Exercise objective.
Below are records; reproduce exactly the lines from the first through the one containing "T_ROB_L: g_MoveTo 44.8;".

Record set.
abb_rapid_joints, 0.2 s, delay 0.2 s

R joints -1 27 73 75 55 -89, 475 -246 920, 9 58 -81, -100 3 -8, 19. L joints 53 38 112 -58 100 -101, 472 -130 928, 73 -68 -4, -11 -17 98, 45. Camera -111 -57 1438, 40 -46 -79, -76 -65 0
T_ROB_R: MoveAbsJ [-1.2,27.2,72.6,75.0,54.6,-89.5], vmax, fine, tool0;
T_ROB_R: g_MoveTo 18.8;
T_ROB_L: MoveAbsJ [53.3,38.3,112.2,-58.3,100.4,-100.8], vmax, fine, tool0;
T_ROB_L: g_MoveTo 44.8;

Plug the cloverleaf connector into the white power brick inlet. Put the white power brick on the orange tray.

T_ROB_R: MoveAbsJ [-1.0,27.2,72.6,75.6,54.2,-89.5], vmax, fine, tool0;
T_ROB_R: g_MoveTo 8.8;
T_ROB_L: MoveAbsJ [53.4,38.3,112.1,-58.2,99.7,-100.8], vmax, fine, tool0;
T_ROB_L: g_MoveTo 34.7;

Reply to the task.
abb_rapid_joints, 0.2 s, delay 0.2 s

R joints -1 27 73 75 55 -89, 475 -246 920, 9 58 -81, -100 3 -8, 19. L joints 53 38 112 -58 100 -101, 472 -130 928, 73 -68 -4, -11 -17 98, 45. Camera -111 -57 1438, 40 -46 -79, -76 -65 0
T_ROB_R: MoveAbsJ [-1.2,27.2,72.6,75.0,54.6,-89.5], vmax, fine, tool0;
T_ROB_R: g_MoveTo 18.8;
T_ROB_L: MoveAbsJ [53.3,38.3,112.2,-58.3,100.4,-100.8], vmax, fine, tool0;
T_ROB_L: g_MoveTo 44.8;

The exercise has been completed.